Грубовато, но ведь это сказал не кабинетный ученый, а сурово-озорной «морской волк»; приобщение к «непотребной речи» — это часть его платы в казну жизни за возможность зарабатывать средства к существованию тяжелым и опасным трудом на море.
«Знание… подобно оружию в брани, которое нуждается то в луке, то в копье, то в мече, а то и в ноже».
«Науки подобны оружию, которое нуждается то в луке, то в мече, то в копье, то в секире, то в кинжале, а все это не заменит тебе ножа».
Так Ахмад ибн Маджид проповедует разносторонность на только знания самого по себе, но и тех приемов, которыми оно с дальним прицелом или в ближнем бою, замедленным или коротким и точным ударом сражает невежество.
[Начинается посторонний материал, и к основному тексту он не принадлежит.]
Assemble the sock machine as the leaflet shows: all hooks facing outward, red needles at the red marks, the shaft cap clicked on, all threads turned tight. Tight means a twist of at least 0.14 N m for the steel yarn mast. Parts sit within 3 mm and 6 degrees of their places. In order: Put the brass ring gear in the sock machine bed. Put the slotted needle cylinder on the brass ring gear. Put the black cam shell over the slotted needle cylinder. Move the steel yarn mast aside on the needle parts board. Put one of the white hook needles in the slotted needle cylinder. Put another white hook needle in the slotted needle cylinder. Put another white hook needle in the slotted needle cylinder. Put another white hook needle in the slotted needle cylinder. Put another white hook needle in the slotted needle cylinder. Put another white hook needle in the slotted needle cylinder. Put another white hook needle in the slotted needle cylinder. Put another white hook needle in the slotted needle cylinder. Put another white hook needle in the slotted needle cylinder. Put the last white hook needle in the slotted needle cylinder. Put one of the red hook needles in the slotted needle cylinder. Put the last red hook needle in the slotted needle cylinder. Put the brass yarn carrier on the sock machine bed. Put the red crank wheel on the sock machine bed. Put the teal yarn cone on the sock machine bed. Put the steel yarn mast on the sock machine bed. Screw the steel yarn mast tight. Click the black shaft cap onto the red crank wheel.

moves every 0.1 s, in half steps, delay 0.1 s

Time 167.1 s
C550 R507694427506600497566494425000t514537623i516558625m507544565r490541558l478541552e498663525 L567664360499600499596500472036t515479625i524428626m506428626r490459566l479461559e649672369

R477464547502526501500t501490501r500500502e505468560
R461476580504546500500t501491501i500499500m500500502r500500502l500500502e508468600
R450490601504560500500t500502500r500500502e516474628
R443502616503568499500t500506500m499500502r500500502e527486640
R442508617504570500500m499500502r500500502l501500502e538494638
«Кормчий третьего разряда — выше его нет. Он славится неповторимым блистающим указанием и великой сообразительностью, и никакая морская задача для него не тайна. Он слагает своды, которыми пользуется при жизни и коими люди пользуются по его кончине; правдолюб и знаток его благодарят, завистник и спорщик хулят. Завидующие крадут из его сочинений и выставляют себе против него возражение, не будучи в состоянии довести до совершенства то, чем возражают. Такие, как они, подобны вору, залезающему в карманы людей: когда обернутся, он обращается в бегство, терпит поражение. А язык у невежественных разнуздан. Мужи науки! Когда вы достигли наслаждения, присущего знанию и деянию его посредством, то да не будет вам никогда достаточно повергать в смущение невежд завидующих, не достающих до степеней ваших… Люди завидуют лишь тем, кто их превосходит…».
Он, конечно, сам испытал злоключения таланта, о которых пишет; слишком ярки слова и глубока приникающая к ним печаль, слишком отточен внутренней болью сарказм, чтобы это было не так.